Mali militia death toll


Nearly 300 Malian civilians were killed in fighting between rival militias this year, the UN human rights office said, as inter-communal violence across the country threatens a presidential election due later this month.

Malians head to the polls on July 29 for a vote meant to halt six years of political unrest, jihadist attacks and ethnic clashes.

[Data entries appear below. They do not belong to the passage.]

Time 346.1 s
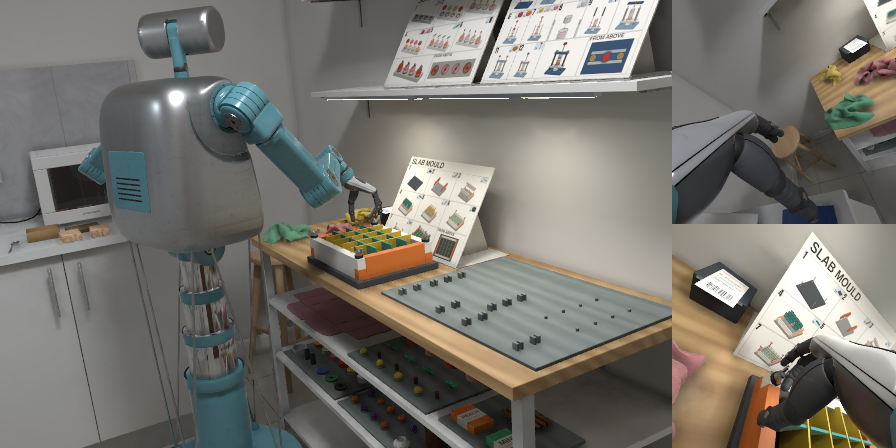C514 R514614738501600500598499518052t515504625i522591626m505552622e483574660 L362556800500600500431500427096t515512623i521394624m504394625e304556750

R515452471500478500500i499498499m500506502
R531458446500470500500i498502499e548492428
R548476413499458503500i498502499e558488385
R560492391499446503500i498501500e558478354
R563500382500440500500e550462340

The situation has degenerated in recent months and spilled into neighbouring countries.

Mali’s government repeatedly said the polls, in which incumbent President Ibrahim Boubacar Keita is seeking re-election, will go ahead as planned, but violence threatens to significantly lower turnout.

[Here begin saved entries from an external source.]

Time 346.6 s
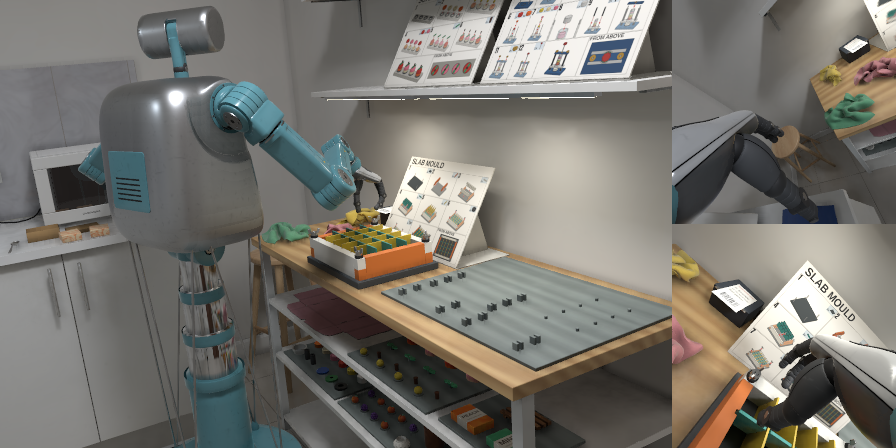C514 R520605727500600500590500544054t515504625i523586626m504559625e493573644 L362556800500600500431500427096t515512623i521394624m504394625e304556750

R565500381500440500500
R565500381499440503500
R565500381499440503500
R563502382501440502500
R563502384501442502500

UN human rights spokesman Rupert Colville said at least 289 civilians were killed in 99 incidents of communal violence since the start of the year, according to investigations by peacekeeping mission MINUSMA.

More than 75% of incidents occurred in central Mopti region, he told a news briefing, with more than half taking place since May 1.
“MINUSMA has documented an escalation of attacks allegedly carried out by Dozos (traditional hunters) and elements of Dogon militias against villages or parts of villages occupied primarily by the Fulani community,” Colville said.

Dozos, also known as Donzos, are enmeshed in a long-running conflict with Fulani herders over land, grazing grounds and water rights.

Earlier this month, Dogon militia fighters allegedly killed 16 Fulani civilians during a raid, with some reportedly shot inside the local mosque and others burned alive in their houses, Colville said.

Fulani militia and an al Qaeda-linked jihadist group with close ties to Fulani communities have in turn targeted Dogon and Bambara civilians, he said.

The jihadists’ exploitation of ethnic tensions to win recruits and use Mali as a springboard for attacks into neighbouring Niger and Burkina Faso alarmed former colonial power France and the United States, who deployed thousands of troops to the region.

France intervened in Mali’s desert north in 2013 to drive back Islamist militants threatening to march on the south’s main population centres, but they have since regained a foothold in the north and semi-arid central area.